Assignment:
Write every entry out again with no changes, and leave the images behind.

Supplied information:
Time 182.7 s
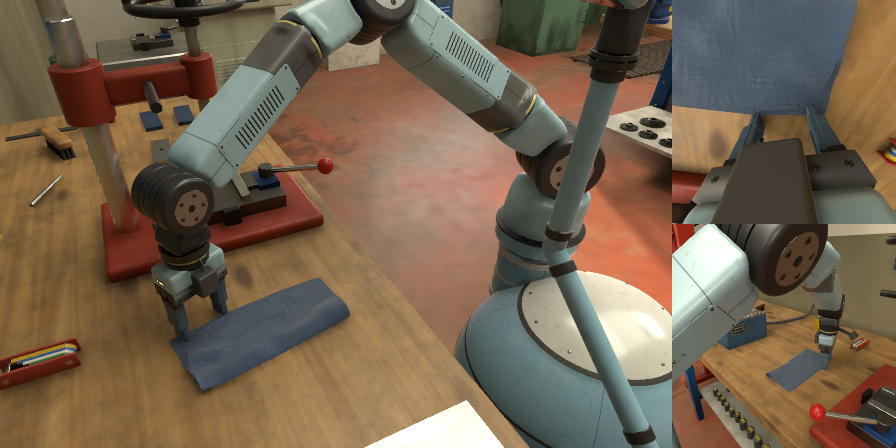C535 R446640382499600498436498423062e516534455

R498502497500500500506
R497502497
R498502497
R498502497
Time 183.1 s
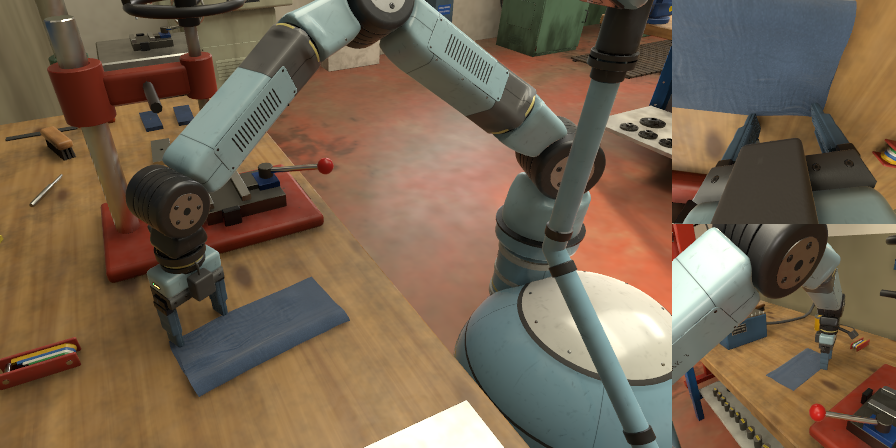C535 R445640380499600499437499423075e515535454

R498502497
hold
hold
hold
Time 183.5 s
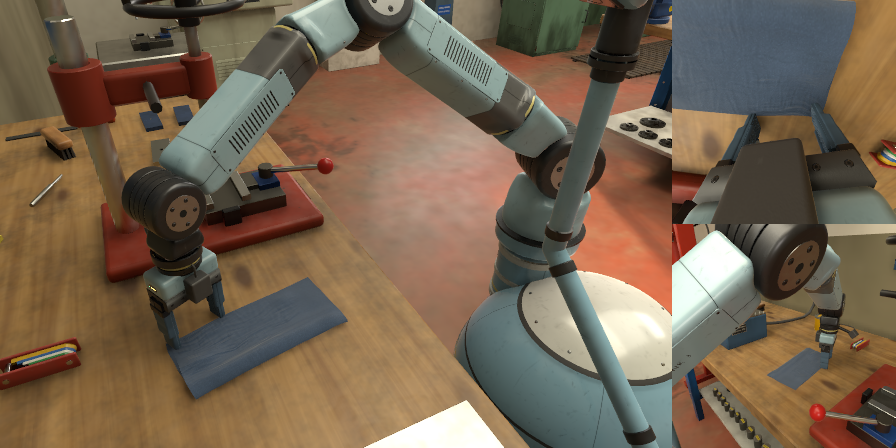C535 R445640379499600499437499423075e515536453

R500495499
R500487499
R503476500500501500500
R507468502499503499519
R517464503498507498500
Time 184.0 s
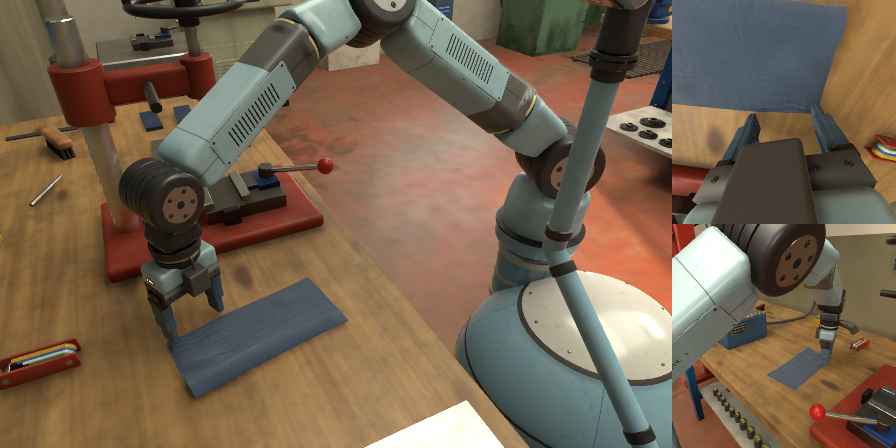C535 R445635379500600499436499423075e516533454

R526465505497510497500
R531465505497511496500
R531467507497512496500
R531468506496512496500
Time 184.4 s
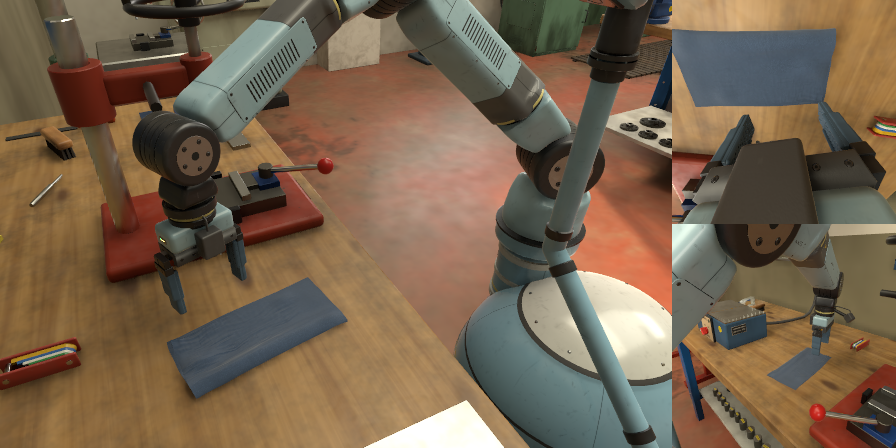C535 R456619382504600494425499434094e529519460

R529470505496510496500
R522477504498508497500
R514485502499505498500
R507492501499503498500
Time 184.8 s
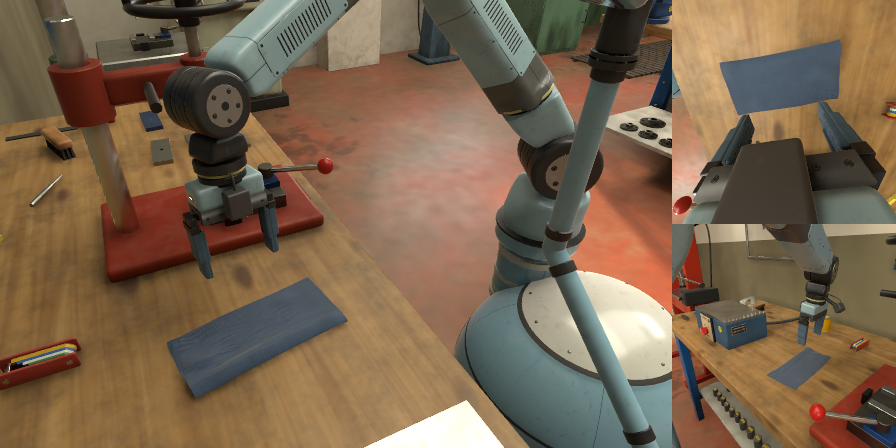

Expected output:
Time 182.7 s
C535 R446640382499600498436498423062e516534455

R498502497500500500506
R497502497
R498502497
R498502497
Time 183.1 s
C535 R445640380499600499437499423075e515535454

R498502497
hold
hold
hold
Time 183.5 s
C535 R445640379499600499437499423075e515536453

R500495499
R500487499
R503476500500501500500
R507468502499503499519
R517464503498507498500
Time 184.0 s
C535 R445635379500600499436499423075e516533454

R526465505497510497500
R531465505497511496500
R531467507497512496500
R531468506496512496500
Time 184.4 s
C535 R456619382504600494425499434094e529519460

R529470505496510496500
R522477504498508497500
R514485502499505498500
R507492501499503498500
Time 184.8 s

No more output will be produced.